See, far too analytical!

Great work, Steve.

The Huskers need to get in gear before 2025. Hopefully the Illinois game will mark a turning point.

The unanswerable question is whether the Big Ten will still be just 18 teams by the end of this set of schedule rotations. Odds might be 50-50.

I’m somewhat surprised the Big Ten didn’t grab Stanford and Cal.

Greg Zimmerman, UNL '75
Overland Park, Kansas

My guess is their added value to the media contracts was well below their annual payout.

But academically, you’re right, they should have grabbed them.

They don’t bring much to the table in terms of viewership/market share/valuation. The Bay Area isn’t much of a college football market.

Jerry
GBR

We’re going to be at the game in Champaign tonight and I’d like to be able to listen to the Husker Radio Network during the game. Any ideas on what radio station in the area might be carrying it? Or possibly streaming it on the Internet?

Jerry
GBR

Jerry, true not many College football fans in the Bay Area unless Stanford is playing Cal. But hey! Have some sympathy for those of us who are still stuck in California! Having Stanford in the B1G would have been sweet for this Husker fan!

Go Big Red!

Totally agree Lynette! As it is, I’m planning my annual visit to USC or UCLA for a Husker game day!! GBR!!!

Looking at the list of stations on the Nebraska network, I didn’t see any east of the Missouri.

I think there’s an option there to stream the games, but I’ve never tried it.

Coverage of tonight’s game starts at 3pm!

I am not necessarily against having the Big 10 come to be the Big 18 or more. However, through all of this my interest in college football is waning some. Eighteen, or more, teams in one conference? Come on.

One thing I would like to see is the NCAA make a rule that says if a team wants to be in the National Title hunt they have to be a member of a conference. That has nothing to do with what is now called the Big 10 but it has rubbed me a little wrong for quite a while. If a team doesn’t want to be in a conference then fine. They have that right. Just don’t expect to be a part of the National Title process.

I also would like to see the NCAA set a maximum number that can be in a conference. I know that opens other cans of worms but no situation will ever be perfect.

John Papenhagen

I have my doubts that the NCAA could pass a rule limiting the number of teams in a conference, much less have the courts uphold it.

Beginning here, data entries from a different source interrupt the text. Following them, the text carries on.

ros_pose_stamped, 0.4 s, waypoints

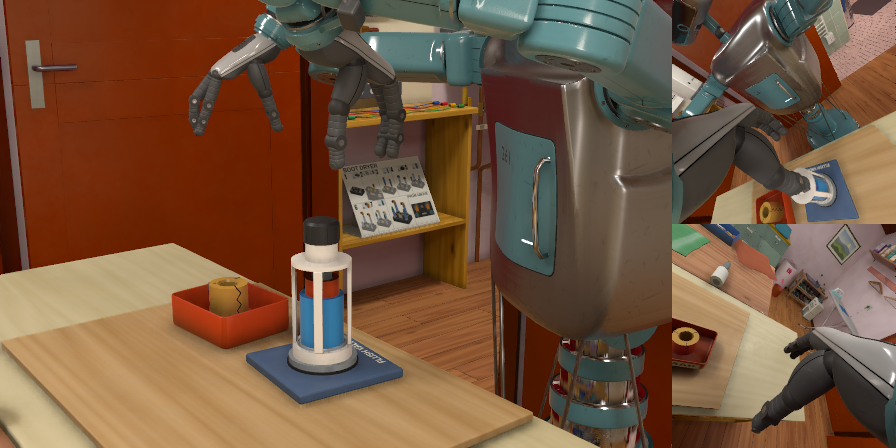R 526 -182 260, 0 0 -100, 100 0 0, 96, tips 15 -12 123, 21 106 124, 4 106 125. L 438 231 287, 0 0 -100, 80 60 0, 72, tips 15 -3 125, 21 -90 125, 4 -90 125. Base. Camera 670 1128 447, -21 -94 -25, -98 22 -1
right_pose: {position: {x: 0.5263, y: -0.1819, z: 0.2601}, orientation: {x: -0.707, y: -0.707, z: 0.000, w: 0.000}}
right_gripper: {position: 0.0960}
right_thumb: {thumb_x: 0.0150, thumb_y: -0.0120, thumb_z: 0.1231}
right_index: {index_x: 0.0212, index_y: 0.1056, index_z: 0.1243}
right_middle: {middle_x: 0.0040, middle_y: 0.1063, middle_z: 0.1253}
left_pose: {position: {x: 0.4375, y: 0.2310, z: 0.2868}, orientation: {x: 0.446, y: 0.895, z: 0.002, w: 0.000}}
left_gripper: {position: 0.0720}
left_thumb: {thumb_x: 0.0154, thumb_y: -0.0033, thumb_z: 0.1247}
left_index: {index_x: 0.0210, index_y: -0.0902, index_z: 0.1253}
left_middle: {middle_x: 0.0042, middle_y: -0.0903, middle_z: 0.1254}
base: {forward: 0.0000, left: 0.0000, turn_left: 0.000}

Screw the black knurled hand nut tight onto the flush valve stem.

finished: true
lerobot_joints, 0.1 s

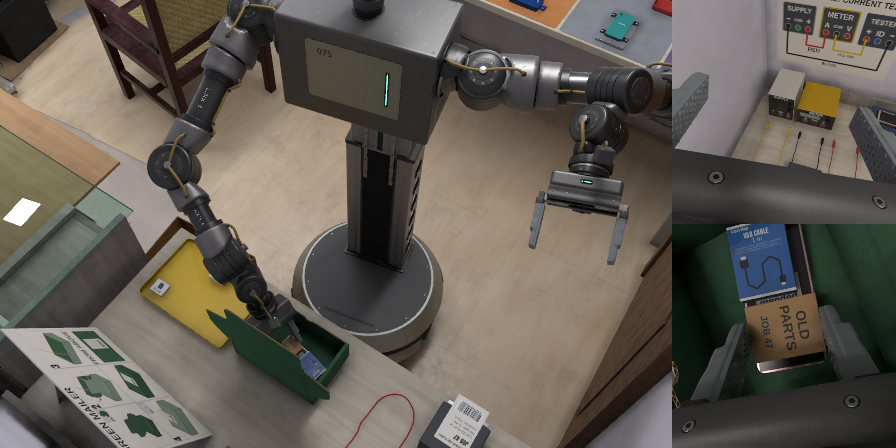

The only significant team that is independent is Notre Dame, and they march to the beat of their own drummer, and have for decades. BYU went independent for a while but joined the Big Twelve because it was a better deal for them. As long as NBC is willing to fund Notre Dame football, they’ll never become a full-fledged conference member in football. The ACC has the inside track if they ever do decide to become a full-fledge conference member, though Notre Dame might find a way around that if they ever come to their senses and realize they belong in the Big Ten.

CTE is the 1000 pound gorilla that might eventually prevail.

Mike Nolan

CTE?

Jerry
GBR

This might work, Jerry, depending on you internet connection.

https://apps.apple.com/us/app/official-nebraska-huskers/id557572346
I think it is $5:00/year. It has the 590 radio crew . It is actually ahead of television by a play

CTE - chronic traumatic encephalopathy

Lawsuits for CTE are starting to pop up at the high school sports level. IMHO CTE is more likely to damage college football than all the conference realignment and union/pay-for-play effforts.